Walter v. Morton, 33 F.3d 1240, 1243 (10th Cir.1994) (citations omitted). The Environment Department had the right to enforce valid regulations without fear of litigation. Moongate has not presented any evidence that the Regulations are inappropriate. Defendants furthermore did not exceed the scope of the Regulations; they merely required Moongate to adhere to them.

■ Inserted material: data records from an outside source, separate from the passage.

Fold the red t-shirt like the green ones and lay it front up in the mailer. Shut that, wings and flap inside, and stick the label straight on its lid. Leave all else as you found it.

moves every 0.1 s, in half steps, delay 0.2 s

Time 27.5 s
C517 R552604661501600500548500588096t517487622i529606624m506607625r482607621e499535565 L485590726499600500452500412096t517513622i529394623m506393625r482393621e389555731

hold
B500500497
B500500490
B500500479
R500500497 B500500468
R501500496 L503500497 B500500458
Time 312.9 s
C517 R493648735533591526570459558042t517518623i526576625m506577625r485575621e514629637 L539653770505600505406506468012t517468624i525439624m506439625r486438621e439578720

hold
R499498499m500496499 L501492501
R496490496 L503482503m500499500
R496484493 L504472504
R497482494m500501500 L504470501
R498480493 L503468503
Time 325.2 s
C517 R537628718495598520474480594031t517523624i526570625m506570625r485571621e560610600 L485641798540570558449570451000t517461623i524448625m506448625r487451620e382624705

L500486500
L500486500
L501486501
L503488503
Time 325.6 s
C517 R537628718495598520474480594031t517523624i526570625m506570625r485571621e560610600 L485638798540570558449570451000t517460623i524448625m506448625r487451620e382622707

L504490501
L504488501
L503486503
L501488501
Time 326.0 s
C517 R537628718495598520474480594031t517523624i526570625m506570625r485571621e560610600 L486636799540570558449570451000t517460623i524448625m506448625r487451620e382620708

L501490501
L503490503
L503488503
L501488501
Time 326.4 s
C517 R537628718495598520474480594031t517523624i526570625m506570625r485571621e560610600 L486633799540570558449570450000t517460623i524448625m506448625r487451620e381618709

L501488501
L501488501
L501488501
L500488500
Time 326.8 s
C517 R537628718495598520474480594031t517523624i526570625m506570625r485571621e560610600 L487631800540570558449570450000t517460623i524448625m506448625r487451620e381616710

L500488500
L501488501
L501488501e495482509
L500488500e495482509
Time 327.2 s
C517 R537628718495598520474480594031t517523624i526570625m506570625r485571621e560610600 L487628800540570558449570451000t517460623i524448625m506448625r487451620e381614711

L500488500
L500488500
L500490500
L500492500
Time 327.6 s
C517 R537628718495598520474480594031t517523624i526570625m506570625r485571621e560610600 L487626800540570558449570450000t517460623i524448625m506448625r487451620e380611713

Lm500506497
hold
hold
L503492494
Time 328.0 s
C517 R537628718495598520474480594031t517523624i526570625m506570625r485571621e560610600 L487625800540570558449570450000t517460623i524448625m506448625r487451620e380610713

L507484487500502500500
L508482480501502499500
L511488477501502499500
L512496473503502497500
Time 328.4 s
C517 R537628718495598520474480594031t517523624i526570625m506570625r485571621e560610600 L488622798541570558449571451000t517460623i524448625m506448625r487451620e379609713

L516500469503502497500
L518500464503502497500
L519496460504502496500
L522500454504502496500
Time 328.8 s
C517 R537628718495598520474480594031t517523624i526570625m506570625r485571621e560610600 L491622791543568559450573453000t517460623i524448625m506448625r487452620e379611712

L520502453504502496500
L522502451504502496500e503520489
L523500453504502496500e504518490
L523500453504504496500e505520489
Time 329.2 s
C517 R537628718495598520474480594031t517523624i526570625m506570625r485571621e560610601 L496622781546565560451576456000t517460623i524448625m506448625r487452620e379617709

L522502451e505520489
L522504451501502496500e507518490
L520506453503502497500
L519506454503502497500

“There is a clear distinction between the grant of tenure to an employee—a right which cannot be conferred by judicial fiat—and the prohibition of a discharge for a particular impermissible reason.” Rutan v. Republican Party of Illinois, 497 U.S. 62, 81, 110 S.Ct. 2729, 2740, 111 L.Ed.2d 52 (1990) (Stevens, J., concurring) (quoting Illinois State Employees Union v. Lewis, 473 F.2d 561, 568 (7th Cir.1972), cert. denied, 410 U.S. 928, 93 S.Ct. 1364, 35 L.Ed.2d 590 (1973)). Moongate does not present enough evidence regarding retaliatory intent to survive summary judgment. Furthermore, the state has the right to enforce its rules protecting compelling state interests. Summary judgment is affirmed as to Defendants on the retaliation claims.
E. SUPERVISION
Moongate claims that the violation of its rights in the inconsistent treatment of its well applications was thе result of poor Environment Department supervision. Moongate contends that Sisneros’ and Espinosa‘s indifference to the supervisory process violated Section 1983. We disagree.
The concept of respondeat superior is not applicable to Section 1983 cases. Monell v. Department of Social Servs., 436 U.S. 658, 691, 98 S.Ct. 2018, 2036, 56 L.Ed.2d 611 (1978). “[E]ach defendant, whether individual or entity, may be held liable only for that defendant‘s own wrongs.” 1 Section 1983 Litigation, supra, § 6.4, at 317. Supervising officers may not be subjected to Section 1983 liability simply by way of their control over subordinates. Id. Moongate has presented no evidence of any independent wrongdoing by either Espinosa оr Sisneros. See Haynesworth v. Miller, 820 F.2d 1245, 1262 (D.C.Cir.1987). Furthermore, as stated above, Moongate‘s constitutional rights were not violated. Therefore summary judgment was appropriate as to Espinosa and Sisneros.
F. QUALIFIED IMMUNITY
Defendants argue that they are entitled to qualified immunity because Moongate has not proved that their conduct violated any clearly established constitutional rights. See Harlow v. Fitzgerald, 457 U.S. 800, 102 S.Ct. 2727, 73 L.Ed.2d 396 (1982). For Moongate to defeat Defendants’ qualified immunity, it must specifically show that Defendants: (1) violated a clearly established constitutional right; аnd (2) acted under color of state law. Pueblo Neighborhood Health Ctrs., Inc. v. Losavio, 847 F.2d 642, 645 (10th Cir.1988). As discussed above, however, Moongate has not shown that its federal rights have been violated. Because we affirm summary judgment in favor of Defendants, we need not address the defense of qualified immunity.
CONCLUSION
“To the victor belong only those spoils that may be constitutionally obtained.” Rutan, 497 U.S. at 64, 110 S.Ct. at 2731. New Mexico has a compelling state interest in protecting its citizens from contaminated water, and the Environment Department is held to defend that interest. All water users in the state must comply with the Regulations, and the Environment Department has the authority to deny well applications. Moongate was warned that it must comply with the Regulations or face denial of its applications; Moongate did not comply and the applications were denied. The intervening court case was immaterial. We find that Defendants did not violate Moongate‘s consti- tutional
IT IS SO ORDERED.
DONNELLY, J., concurs.
HARTZ, J., specially concurs.
HARTZ, Judge, specially concurring.
I concur in the judgment and join in all of Judge Alarid‘s opinion for the panel except for the last two paragraphs of Section D.